Mais le passif reste difficile à mesurer tant les procédures se multiplient devant les tribunaux. "Aujourd’hui, la négociation sur ce dossier est difficile avec le ministère de l’Intérieur. Nous avons des menaces. Le ministère nous demande par exemple de cesser les contentieux sinon il risque de modifier  les critères de bénéfices de l’ASA. C’est un chantage. Dans mon cas personnel, l’ASA représente 38 mois de salaires !", s’étrangle Laurent Nouvel, le secrétaire départemental du syndicat de police Alliance dans le Rhône.

Un magistrat sous couvert d’anonymat s’agace de l’inertie de l’Etat sur cette question. "Nous n’avions pas besoin d’une inflation de notre contentieux. On ne peut plus faire face. Les dossiers à traiter deviennent trop nombreux. D’autant que ces procédures naissent qu’en raison d’un dysfonctionnement de l’administration. Lorsqu’une administration fonctionne bien et qu’elle rencontre un problème, elle le règle. Or, là, les années passent et le problème demeure. Juridiquement, c’est imparable pour les policiers mais les cours administratives n’auraient jamais dû connaître ces dossiers".

Nouvelle carte des zones difficiles ?
Le ministère de l’Intérieur qui n’a pas répondu à nos sollicitations s’est toutefois engagé à réformer l’arrêté qui ne fixait les quartiers difficiles qu’à Paris et Versailles.

En réponse à une question de Jean-Pierre Grand, sénateur Les Républicains de l’Hérault, Beauvau explique "procéder à des analyses statistiques fines de manière à répondre aux exigences législatives et réglementaires sur la base de critères objectifs. Il s'agit d'un exercice long et complexe, qui suppose de recenser au préalable, sur plusieurs années, sur l'ensemble du territoire national et pour l'ensemble des directions de la police nationale des données relatives aux différentes formes de délinquance. Ce n'est qu'à partir de ce nouvel arrêté que pourra être réexaminée, le cas échéant, la situation des agents en fonction de leur lieu d'affectation".

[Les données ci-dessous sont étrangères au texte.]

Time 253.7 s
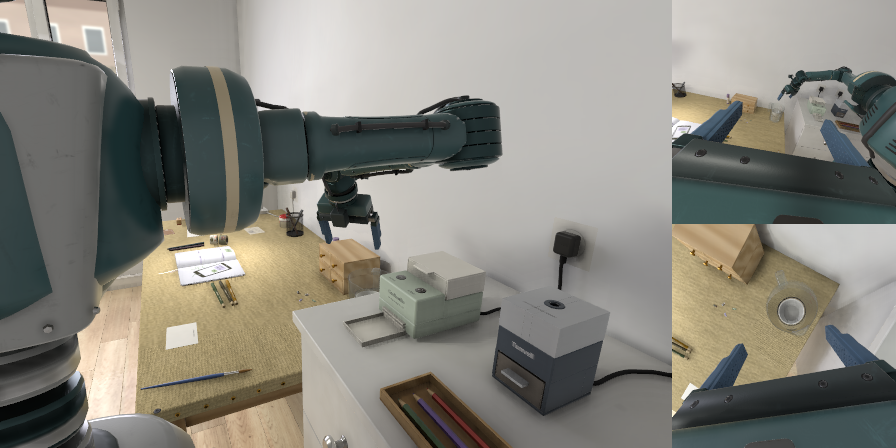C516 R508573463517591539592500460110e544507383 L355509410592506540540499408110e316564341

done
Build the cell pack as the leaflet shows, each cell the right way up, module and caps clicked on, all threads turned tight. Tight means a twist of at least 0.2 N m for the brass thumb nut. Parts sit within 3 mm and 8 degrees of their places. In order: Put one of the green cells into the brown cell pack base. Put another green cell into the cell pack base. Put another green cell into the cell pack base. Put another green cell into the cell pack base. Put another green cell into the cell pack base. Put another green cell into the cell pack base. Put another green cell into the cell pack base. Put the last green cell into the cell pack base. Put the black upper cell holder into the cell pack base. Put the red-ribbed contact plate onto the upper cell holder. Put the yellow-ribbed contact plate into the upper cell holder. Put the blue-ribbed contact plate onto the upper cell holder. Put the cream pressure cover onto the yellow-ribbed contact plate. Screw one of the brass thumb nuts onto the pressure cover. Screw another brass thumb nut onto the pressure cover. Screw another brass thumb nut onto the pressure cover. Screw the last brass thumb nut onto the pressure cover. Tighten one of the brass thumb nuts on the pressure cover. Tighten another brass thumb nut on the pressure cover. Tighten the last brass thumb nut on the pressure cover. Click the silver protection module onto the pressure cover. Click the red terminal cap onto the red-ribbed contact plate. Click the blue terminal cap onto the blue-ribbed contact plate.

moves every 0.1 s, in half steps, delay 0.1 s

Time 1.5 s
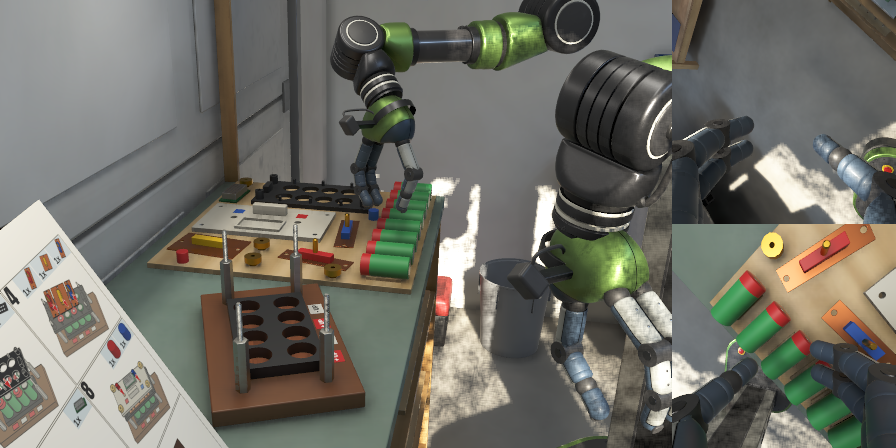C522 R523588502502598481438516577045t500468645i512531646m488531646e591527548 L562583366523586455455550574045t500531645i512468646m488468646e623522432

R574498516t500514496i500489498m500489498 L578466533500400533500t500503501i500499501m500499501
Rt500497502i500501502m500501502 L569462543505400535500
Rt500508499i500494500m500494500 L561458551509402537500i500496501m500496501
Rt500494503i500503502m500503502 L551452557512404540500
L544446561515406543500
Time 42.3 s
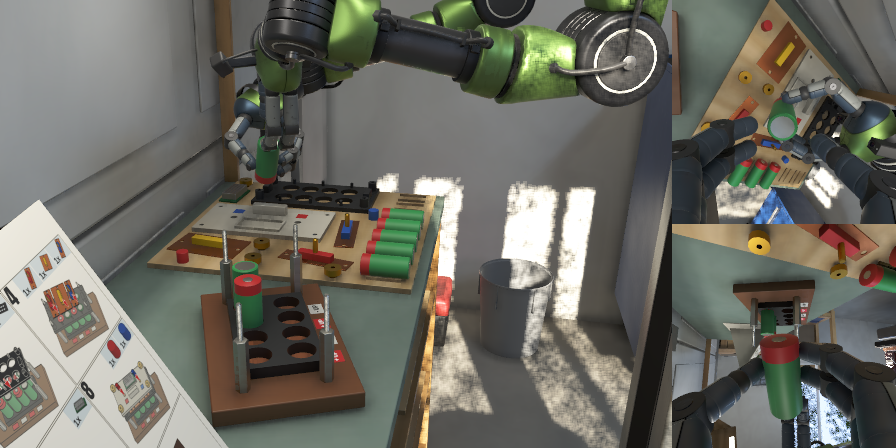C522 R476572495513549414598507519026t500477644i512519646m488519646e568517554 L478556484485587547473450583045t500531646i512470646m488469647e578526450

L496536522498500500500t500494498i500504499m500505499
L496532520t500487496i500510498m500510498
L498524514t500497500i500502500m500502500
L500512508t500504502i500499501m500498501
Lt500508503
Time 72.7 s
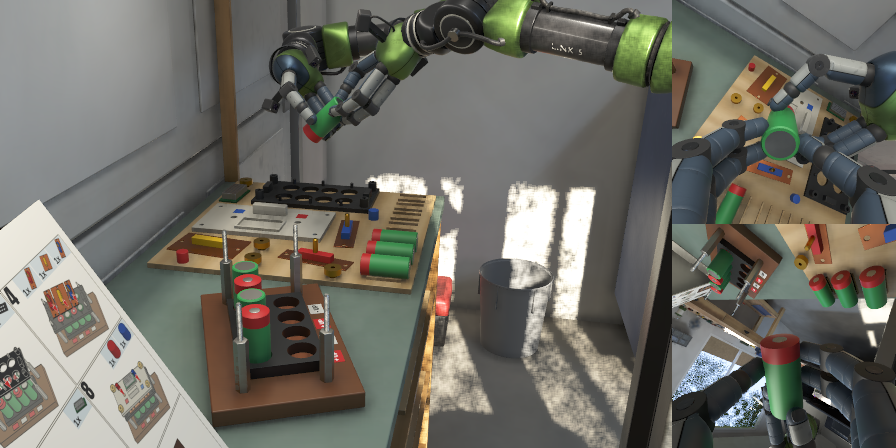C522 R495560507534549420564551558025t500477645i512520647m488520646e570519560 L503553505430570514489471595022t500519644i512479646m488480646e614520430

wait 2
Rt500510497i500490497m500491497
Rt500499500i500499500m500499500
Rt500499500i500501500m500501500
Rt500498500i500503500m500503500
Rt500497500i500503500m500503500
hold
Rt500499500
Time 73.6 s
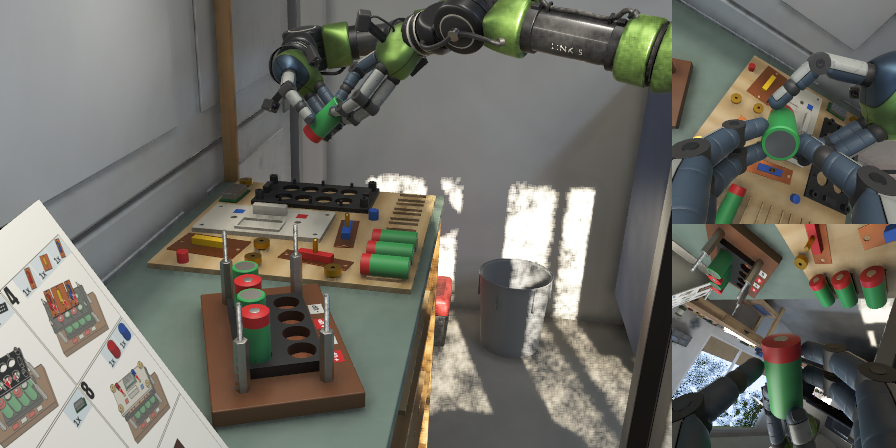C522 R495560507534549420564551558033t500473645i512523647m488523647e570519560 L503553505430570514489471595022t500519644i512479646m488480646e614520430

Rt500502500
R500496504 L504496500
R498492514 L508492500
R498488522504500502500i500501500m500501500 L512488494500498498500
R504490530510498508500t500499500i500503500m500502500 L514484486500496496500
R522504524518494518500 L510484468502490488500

En creux de cette novlangue bureaucratique, il faut comprendre que le ministère de l’Intérieur s’est engagé à définir une nouvelle cartographie des quartiers sensibles. Faut-il espérer que ce travail ait pour aiguillon la réalité du terrain plutôt que les sommes qui seront à verser aux fonctionnaires de la police nationale.